As she'd noted the day before, some of the outbuildings were three-sided, with metal roofs and concrete slabs and each seemed used for a different purpose. In one, a not unpleasant grassy scent permeated the air, tickling her nose and reminding her of the feed store in town. There were bags and boxes of various sorts, and all kinds of supplies. Another building housed a shop, with a workbench, a vice, and assorted hand tools, along with boxes of nails and coils of barbed wire. A section of it looked like a garage, with the tools and equipment needed to keep the ranch vehicles running. Another building housed a tractor, and parked in front was a red pickup truck, older and more battered than the one Will drove on the road. In all likelihood it never left the ranch. Also outside, scattered about, were other types of implements that Cassie guessed could be fitted on the tractor and dragged. And not far from them was a fuel tank set on stilts.
The last building was easy to identify from the corral abutting it. The wooden structure looked far older than the other outbuildings, more weathered, but very sturdy. It was fully enclosed.
Two horses were free in a nearby pasture. The pair stopped nibbling blades of grass long enough to inspect her before, one by one, they lowered their heads once more. Cassie gazed at them. She'd always loved horses, but from afar. She'd touched one once, smoothed her fingers along its hairy cheek, but she'd never ridden one.

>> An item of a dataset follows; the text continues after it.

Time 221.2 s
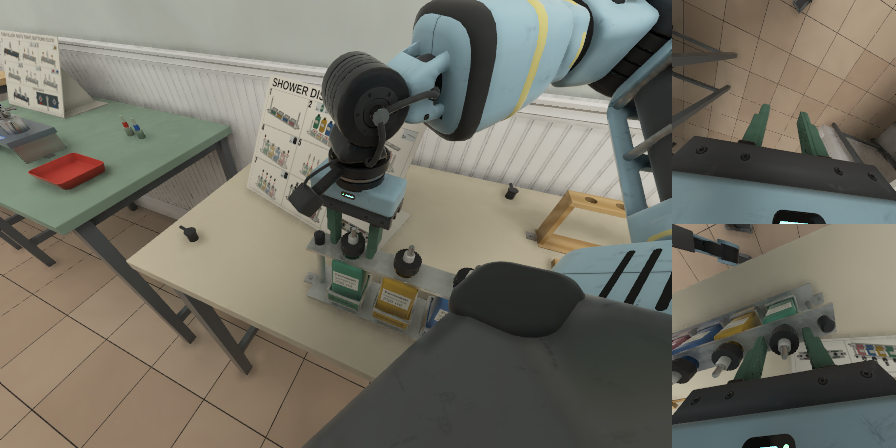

Will suddenly emerged from the stable, leading a large brown horse into the corral. By his look of surprise, he was just as taken aback to see her there as she was to see him. Both he and horse paused before crossing over to where she stood.
Once they stopped, he was the first to speak. "Are you in that much of a hurry to get outta here?"
Stung by her error in thinking him away, and also by his uncanny ability to read her thoughts, Cassie answered tightly, "You could say that, yes."
"You didn't look all that unhappy a little while ago when I saw you with Granddad and the kids."
Cassie retreated, both physically and mentally—taking a step away from the corral and hiding behind her previous shield. "I have a job to do."
"Don't you ever get tired of sayin' that? Don't you ever relax?"
"Do you?" she retorted before she could stop herself.
For once he didn't have a quick comeback. He was just as driven in his need to make the ranch prosper as she was in her need to settle this contract. Which made her think better of her aggressive stance. She did, after all, need his help.
As a peace offering, she motioned to the horse. "What's his name?" she asked.
"Jimmy."
Her head snapped up. Jimmy? Like her boss? "Is that really his name or are you being—"
"His name's Jimmy. Been that way since he was born eight years ago." He motioned toward the horses in the pasture. "That chestnut sorrel out there, she's his mom. Her name's Polly. And the other one, the dun. He's Jake. Polly is Mom's horse and Jake is Grandad's. They both have a few years on 'em."
"And Jimmy is yours."
"That's right."
She moved uneasily, unable to think of anything else to say. Mostly, she was aware of him. At this moment, both Will and the horse seemed larger than life to her. They could have been supernatural beings from one of Bonnie's "other realms." Handsome and valiant and vital.
The horse stamped a hoof and tossed his head, breaking Cassie's line of thought, which made her want to kiss the diamond-shaped blaze on his hairy forehead. He was a large horse, but he wasn't larger than life. And neither was Will.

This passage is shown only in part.